If you do not find the pulp chamber at this point, take at least 2 radiographs
(at different angles) to help guide you along with faculty consultation.
Always have an objective when you cut on a tooth. When in doubt, ASK FOR
HELP!!
MAXILLARY CENTRAL INCISOR
MAXILLARY LATERAL INCISOR
MAXILLARY CANINE
MANDIBULAR CENTRAL AND LATERAL INCISOR
MANDIBULAR CANINE
ANTERIOR ACCESS
1. Use a #2 F.G. round bur for mandibular incisors
or a #4 F.G. round bur for all other anterior teeth.
A fissure bur such as the 557 may also be used
for access.
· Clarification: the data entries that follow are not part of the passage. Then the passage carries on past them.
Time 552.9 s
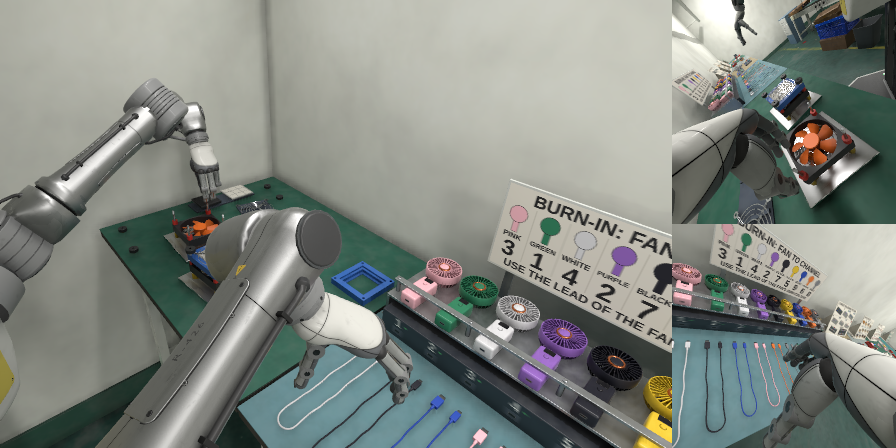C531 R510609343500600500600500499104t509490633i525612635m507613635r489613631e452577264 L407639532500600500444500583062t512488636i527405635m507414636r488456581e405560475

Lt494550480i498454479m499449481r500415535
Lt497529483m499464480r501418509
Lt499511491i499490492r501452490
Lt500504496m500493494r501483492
Hold the bur perpendicular to the
lingual surface and make an outline of the access
preparation 2 mm into tooth structure.
The preparation extends from the cingulum
to 2/3 of the cusp height. Mandibular incisors
may extend all the way to the incisal edge.

2. Change the angle of the bur so it is parallel


to the long axis of the tooth and place the tip
of the bur in the most cervical part of the
access outline (cingulum area). Make initial
penetration into the pulp chamber. Do not
penetrate more than 4 mm from the lingual
surface - there is a risk of perforating the
buccal surface. Get help if you have not
found the pulp chamber at this point.
Do not remove tooth structure from the walls
or floor of the pulp chamber unless specifically
instructed to do so by an instructor.

3. Locate the opening into the chamber with


the DG16 endodontic explorer.

4. Enter the pulp chamber with a round,


then with the bur parallel to the long
axis of the tooth; sweep it incisally,
unroofing the rest of the pulp chamber.
5. Probe for the orifice(s) with a sharp
endodontic explorer.

6. If the canal is large, remove


the lingual overhang with
Gates-Glidden drills,

7. Explore any remaining pulp horns with a DG16-explorer.